Jesus clarified to His listeners that the righteousness He was proclaiming was not new but in complete harmony with the Law and the Prophets. He said to these men, “Don’t listen to what you’re hearing. I have not come to abolish the Law or the Prophets. I have come to fulfill them” (see 5:17).
Aspects of the Law
In speaking of the Law and the Prophets, Jesus was referring to the Old Testament. Some people are confused about the role of the Old Testament in the believer’s life, but the Old Testament is every bit the Word of God that the New Testament is. Certain aspects of it do not apply to us today, but the Old Testament, or the old covenant, is not old in the sense that it’s irrelevant. It’s very relevant.
The law has several aspects to it: civil, ceremonial, and moral. The civil aspect regarded the rules by which Israel conducted itself as a nation. The ceremonial aspect had to do with the Jewish priesthood and sacrificial system. These two aspects of the law are, practically speaking, irrelevant to us today; they were not given to the Gentile nations but strictly to Israel. But the moral aspect of the law, or the Ten Commandments, is binding upon us as believers because it is reiterated for us in the New Testament.
Our Problem
The problem is, we can’t keep it perfectly. That’s the whole point made in Romans, Galatians, and Hebrews. But Paul gives us good news: “What the law could not do in that it was weak through the flesh, God did by sending His own Son” (Rom. 8:3). In other words, Jesus kept the law for us. This is what Jesus meant when He said that He came to fulfill the law. He did this by keeping the law perfectly, which no other man could do, and then by becoming the ultimate sacrifice that the sacrificial system pointed to.
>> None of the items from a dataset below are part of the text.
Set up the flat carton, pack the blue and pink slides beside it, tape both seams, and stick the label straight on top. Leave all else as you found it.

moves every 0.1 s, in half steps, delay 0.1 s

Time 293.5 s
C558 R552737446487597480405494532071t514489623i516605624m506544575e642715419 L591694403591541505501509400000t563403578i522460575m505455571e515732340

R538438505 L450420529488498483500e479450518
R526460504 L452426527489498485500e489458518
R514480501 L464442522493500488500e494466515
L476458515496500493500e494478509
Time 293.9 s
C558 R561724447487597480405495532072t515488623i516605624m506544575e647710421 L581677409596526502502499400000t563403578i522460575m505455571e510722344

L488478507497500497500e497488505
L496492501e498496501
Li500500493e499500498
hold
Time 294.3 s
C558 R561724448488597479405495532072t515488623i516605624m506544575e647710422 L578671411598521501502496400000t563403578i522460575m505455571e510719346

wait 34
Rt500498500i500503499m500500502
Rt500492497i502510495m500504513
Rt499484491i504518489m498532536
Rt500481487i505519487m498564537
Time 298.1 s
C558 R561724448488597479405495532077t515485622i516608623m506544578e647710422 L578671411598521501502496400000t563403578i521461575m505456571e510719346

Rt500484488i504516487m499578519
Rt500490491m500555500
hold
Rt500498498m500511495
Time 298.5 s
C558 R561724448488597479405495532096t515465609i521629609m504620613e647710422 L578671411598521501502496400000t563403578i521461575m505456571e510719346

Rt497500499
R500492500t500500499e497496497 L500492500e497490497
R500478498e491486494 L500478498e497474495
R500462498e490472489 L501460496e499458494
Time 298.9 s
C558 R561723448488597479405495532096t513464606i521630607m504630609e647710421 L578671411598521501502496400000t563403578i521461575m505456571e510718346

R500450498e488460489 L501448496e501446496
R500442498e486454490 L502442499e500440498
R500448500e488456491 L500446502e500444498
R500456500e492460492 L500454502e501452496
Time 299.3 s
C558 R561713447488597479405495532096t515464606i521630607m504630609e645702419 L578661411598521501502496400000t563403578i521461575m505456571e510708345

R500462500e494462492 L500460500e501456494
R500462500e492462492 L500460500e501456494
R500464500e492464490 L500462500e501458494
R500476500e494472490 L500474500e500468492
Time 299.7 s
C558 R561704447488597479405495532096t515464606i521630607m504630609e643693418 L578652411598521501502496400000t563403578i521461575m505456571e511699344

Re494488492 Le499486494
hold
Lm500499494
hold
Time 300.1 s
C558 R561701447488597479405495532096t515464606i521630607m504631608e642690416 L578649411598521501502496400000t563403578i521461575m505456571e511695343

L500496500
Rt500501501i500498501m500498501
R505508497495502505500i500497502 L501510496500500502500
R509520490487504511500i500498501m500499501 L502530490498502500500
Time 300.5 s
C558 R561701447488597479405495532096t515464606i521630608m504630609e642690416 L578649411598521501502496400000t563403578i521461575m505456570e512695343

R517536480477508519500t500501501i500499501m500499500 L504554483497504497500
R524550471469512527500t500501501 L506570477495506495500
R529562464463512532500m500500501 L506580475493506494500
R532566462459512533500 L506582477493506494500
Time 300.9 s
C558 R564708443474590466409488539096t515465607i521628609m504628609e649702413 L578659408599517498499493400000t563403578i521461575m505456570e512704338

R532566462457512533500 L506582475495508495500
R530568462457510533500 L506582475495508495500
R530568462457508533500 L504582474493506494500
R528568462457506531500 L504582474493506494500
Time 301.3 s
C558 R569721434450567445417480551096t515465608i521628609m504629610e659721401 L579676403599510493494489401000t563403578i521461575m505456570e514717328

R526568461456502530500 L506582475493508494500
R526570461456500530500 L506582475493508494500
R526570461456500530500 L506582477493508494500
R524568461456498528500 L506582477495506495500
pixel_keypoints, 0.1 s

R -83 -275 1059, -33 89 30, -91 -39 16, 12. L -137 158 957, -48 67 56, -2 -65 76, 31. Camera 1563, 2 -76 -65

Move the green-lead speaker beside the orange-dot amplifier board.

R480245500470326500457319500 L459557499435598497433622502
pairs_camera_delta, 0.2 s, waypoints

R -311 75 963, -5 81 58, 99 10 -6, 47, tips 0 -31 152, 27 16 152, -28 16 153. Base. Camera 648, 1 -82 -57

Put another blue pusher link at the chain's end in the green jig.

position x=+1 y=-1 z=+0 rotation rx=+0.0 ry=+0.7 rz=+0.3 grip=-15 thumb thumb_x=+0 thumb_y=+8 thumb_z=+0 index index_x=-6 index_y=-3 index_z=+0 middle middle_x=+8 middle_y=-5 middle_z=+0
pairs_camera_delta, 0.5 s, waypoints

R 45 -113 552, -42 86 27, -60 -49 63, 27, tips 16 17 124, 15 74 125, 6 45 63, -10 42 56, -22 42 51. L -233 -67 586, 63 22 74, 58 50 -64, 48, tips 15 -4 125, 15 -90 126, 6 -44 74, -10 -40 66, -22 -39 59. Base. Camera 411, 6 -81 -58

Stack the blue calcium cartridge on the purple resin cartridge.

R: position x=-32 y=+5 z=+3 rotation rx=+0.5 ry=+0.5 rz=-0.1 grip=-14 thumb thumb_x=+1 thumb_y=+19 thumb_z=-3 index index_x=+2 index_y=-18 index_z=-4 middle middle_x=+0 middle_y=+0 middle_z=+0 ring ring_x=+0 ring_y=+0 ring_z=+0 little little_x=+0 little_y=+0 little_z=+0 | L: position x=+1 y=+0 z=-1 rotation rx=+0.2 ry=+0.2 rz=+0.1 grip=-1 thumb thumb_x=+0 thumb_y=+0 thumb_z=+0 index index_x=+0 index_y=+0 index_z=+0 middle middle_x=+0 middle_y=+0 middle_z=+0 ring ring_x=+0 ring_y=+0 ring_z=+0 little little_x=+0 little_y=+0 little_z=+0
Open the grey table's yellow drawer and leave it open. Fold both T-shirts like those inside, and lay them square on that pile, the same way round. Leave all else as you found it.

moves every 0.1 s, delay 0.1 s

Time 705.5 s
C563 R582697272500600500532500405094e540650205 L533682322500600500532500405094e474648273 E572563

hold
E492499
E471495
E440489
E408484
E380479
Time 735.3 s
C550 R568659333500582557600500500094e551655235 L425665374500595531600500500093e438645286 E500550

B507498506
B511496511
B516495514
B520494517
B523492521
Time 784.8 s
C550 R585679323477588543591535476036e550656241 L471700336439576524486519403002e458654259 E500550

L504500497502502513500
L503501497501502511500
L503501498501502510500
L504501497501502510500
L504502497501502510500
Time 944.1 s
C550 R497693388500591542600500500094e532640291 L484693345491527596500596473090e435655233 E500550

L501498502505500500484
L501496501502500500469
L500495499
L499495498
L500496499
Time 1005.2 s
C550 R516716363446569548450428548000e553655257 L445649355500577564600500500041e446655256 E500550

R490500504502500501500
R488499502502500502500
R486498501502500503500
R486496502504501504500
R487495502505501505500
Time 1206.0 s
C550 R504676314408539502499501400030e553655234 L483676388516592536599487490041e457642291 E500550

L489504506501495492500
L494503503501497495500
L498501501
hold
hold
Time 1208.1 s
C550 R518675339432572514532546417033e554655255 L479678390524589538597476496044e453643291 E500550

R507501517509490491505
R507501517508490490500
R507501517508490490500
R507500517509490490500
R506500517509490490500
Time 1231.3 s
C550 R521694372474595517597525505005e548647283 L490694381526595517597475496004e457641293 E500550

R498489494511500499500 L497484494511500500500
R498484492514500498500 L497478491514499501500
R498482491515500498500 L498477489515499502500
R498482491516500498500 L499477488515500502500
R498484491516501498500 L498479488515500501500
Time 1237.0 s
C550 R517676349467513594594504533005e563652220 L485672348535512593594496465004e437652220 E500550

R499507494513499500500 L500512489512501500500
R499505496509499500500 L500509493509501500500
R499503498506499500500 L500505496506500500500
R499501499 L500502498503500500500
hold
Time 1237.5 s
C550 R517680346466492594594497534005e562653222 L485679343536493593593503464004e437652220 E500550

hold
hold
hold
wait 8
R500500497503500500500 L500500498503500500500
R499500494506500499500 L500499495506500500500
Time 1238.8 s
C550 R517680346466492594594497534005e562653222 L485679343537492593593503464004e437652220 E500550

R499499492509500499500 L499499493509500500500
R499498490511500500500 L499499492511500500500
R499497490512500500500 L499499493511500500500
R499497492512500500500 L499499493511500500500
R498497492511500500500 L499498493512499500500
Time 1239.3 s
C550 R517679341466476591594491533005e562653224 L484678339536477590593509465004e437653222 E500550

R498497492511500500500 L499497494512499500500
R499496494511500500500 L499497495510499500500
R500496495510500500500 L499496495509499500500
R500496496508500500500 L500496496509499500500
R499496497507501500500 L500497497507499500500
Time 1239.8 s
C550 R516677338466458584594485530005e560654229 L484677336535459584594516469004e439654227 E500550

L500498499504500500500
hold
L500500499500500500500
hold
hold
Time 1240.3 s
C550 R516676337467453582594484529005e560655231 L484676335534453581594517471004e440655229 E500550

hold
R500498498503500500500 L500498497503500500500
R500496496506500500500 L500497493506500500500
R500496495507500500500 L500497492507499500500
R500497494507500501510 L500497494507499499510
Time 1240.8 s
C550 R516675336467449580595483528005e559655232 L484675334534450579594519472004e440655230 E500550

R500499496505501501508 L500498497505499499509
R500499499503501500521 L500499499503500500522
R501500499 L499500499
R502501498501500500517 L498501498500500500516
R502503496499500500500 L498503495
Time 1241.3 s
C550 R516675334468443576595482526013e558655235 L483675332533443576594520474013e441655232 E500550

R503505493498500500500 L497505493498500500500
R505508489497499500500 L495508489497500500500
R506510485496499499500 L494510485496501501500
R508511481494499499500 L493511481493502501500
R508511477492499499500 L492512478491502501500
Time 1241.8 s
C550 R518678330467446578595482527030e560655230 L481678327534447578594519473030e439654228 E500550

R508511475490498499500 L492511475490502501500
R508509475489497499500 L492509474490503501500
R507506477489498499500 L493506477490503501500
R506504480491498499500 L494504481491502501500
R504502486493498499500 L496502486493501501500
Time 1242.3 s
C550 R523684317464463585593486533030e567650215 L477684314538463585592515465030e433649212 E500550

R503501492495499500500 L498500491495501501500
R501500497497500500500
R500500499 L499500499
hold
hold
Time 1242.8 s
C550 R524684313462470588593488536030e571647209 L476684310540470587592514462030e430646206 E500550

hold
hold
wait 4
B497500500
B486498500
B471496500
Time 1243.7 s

To drive His point home, Jesus told the people, “Till heaven and earth pass away, one jot or one tittle [one dot of an i or cross of a t] will by no means pass from the law till all is fulfilled” (5:18).
Sometimes we become anxious over our failure to keep the law, but Jesus knew all along that we couldn’t keep it. I baptized a precious lady once who was deeply distressed. She was confused, feeling like a failure because of her inability to keep God’s law. She was a believer, but she didn’t fully understand that Jesus had already done the work and that she simply needed to enter into it. I shared with her Ephesians 1:6 and said, “Listen, Paul said right here that God ‘made us accepted in the Beloved.’” We are fully accepted before God in Christ.
Fulfilling the Law
In no way was Jesus trying to do away with the law. In fact, He said, “whoever does and teaches [these commandments], he shall be called great in the kingdom of heaven” (5:19). Rather, He was calling us to keep the law—but in the right way. We can’t do it ourselves. Jesus had to keep the law for us and then credited His righteousness to our account. That gospel (good news) was what the Law and the Prophets pointed to. When we believe in Jesus, we fulfill the law.
The law was never meant to save us but to show us we needed a Savior. Jesus is that Savior; He fulfilled the Law and the Prophets and calls us to simply put our trust in Him. As we do that, we can rest in His accomplishments on our behalf.